AURORA | Over the past four decades, thousands of Aurora students have passed through the halls of Mrachek Middle School.
And while many have fond memories of years spent there before heading to nearby Rangview High School, many will likely remember the school’s layout as, well, different.
The school at 1955 S. Telluride St. was built in 1975 using an “open classroom concept,” according to Aurora Public Schools. That meant no windows or interior walls to separate classrooms and, even after a remodel in the early 1990s, the school’s layout irked many teachers and administrators.
“This design has been a challenge for the school community,” APS said in a statement.
Now, that quirky building’s days, it seems, are numbered.
Crews broke ground last week on a new Mrachek Middle School.
Corey Christiansen, a spokesman for APS, said the new school will open in fall 2018 and construction should be complete in time for teachers to start moving in that summer.
That means just one more school year for the old Mrachek. Christiansen said the old facility will be bulldozed after the new one’s built.
According to a statement from APS, the new Mrachek will be built next to the old. It will be a two-story, 130,000-square foot building with separate “learning communities” for each grade level, the statement said.
The new building is being funded in part by a $16 million-grant from the state’s Building Excellent Schools Today fund. In total, APS is slated to receive $16,054,888 in BEST grants, according to Colorado Department of Education calculations, with the district kicking in another $24 million toward the school’s construction.
Updating Mrachek has been a priority for APS since at least 2012, when members of the district’s Long Range Facility Advisory Committee toured the 36-year-old school and determined it was in need of a major overhaul, district construction officials said last year.
However, the Mrachek project was contingent on voters passing a $300-million bond measure last fall. The Mrachek project received more BEST funds than any of the 31 projects approved to receive a portion of the grant money. Funded through marijuana excise taxes, the School Trust Lands and dollars generated by the Colorado Lottery, the BEST program was created in 2008 via a state law intended to help districts build and replace facilities.

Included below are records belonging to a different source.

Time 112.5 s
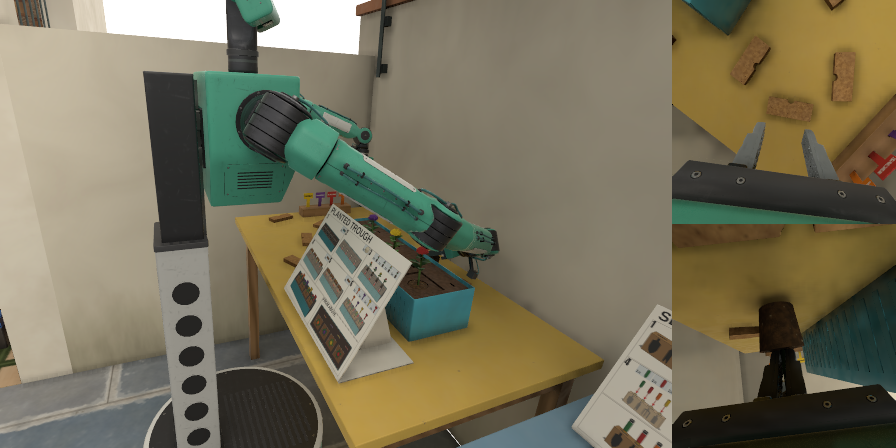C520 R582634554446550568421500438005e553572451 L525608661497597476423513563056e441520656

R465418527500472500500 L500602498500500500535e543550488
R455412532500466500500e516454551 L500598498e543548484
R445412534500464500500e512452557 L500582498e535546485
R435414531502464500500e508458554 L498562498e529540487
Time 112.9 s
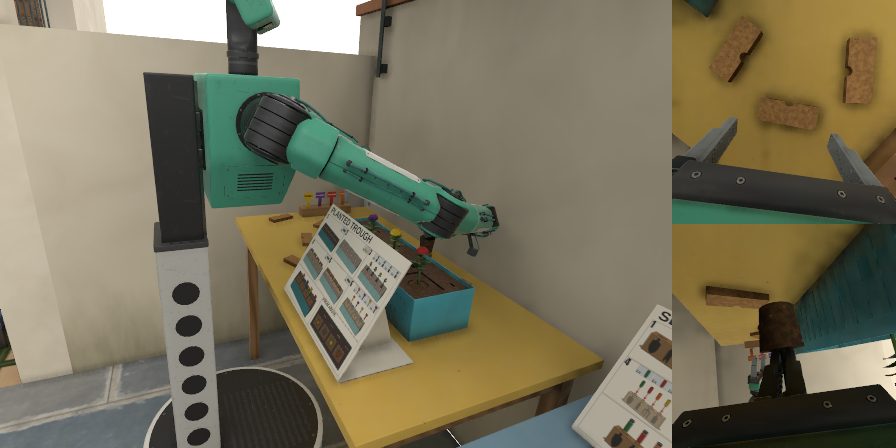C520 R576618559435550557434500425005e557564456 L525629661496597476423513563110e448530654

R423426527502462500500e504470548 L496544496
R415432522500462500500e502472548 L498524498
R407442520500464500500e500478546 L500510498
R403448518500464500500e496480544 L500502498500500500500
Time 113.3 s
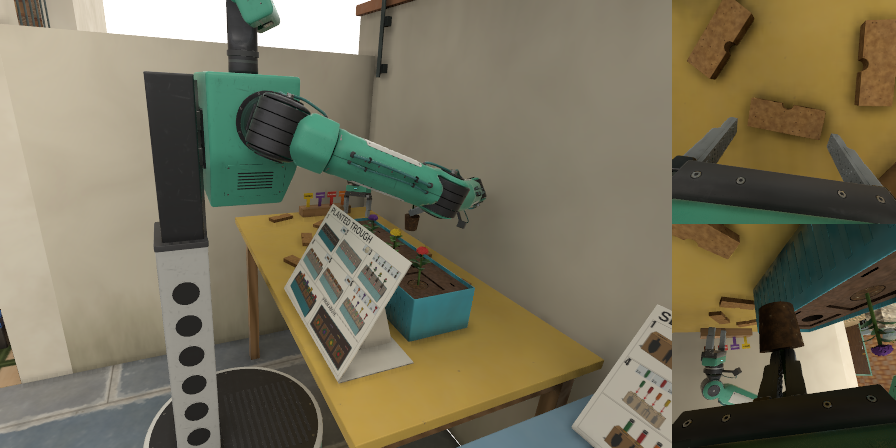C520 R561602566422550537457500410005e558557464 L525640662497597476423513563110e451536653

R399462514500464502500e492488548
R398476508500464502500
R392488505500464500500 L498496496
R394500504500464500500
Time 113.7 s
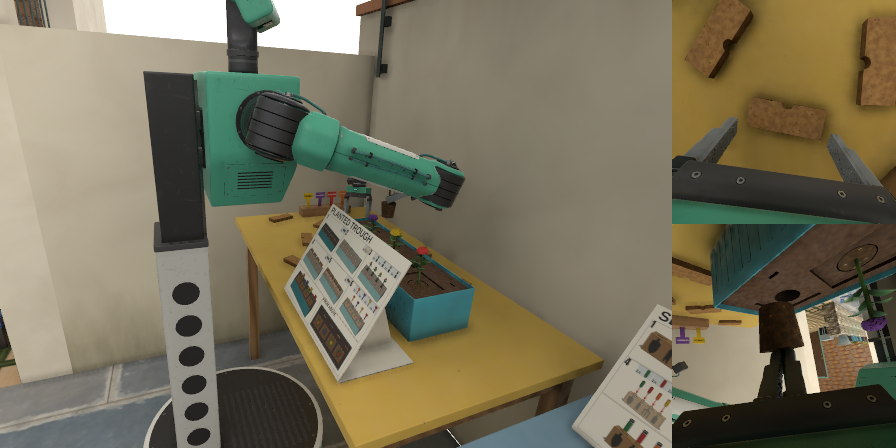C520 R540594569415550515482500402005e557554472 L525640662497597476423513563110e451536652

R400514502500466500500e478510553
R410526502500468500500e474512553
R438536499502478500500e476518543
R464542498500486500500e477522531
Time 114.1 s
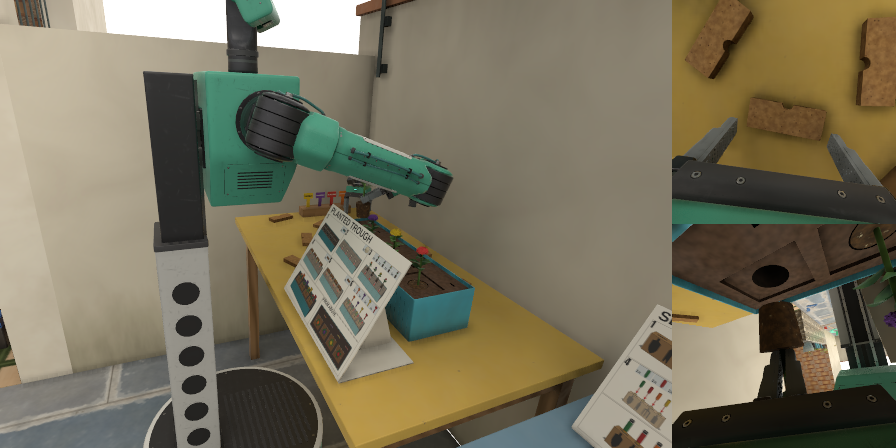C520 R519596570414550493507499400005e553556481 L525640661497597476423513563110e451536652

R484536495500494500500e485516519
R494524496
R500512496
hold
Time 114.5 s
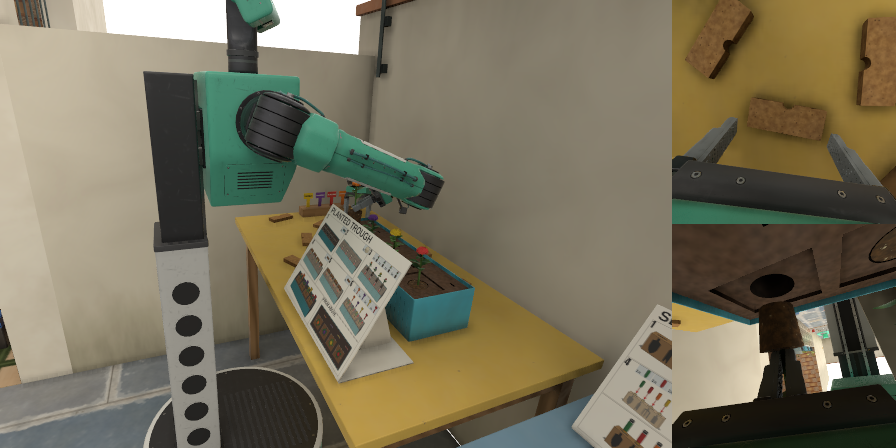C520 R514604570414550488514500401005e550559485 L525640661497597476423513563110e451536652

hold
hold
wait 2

As of Wednesday morning, the APS bond question, which appeared on the ballot as question 3C, was approved by exactly 57 percent of voters in Arapahoe County. In Adams County, which comprises just a small portion of the APS district, voters approved the question by about 9.5 percentage points.
Beyond Mrachek, the bond approval will provide the district with money to update and overhaul many other crowded and aging APS schools. The funds will be used to construct a new school serving grades six to 12 in northwest Aurora, as well as a new P-8 school in east Aurora and the replacement of Lyn Knoll Elementary School.
District officials have said the bond issue will increase residential property taxes by about $1.93 per month for every $100,000 of home value. That equals about $23 annually per $100,000 in property value.
Staff writer Quincy Snowdon contributed to this report.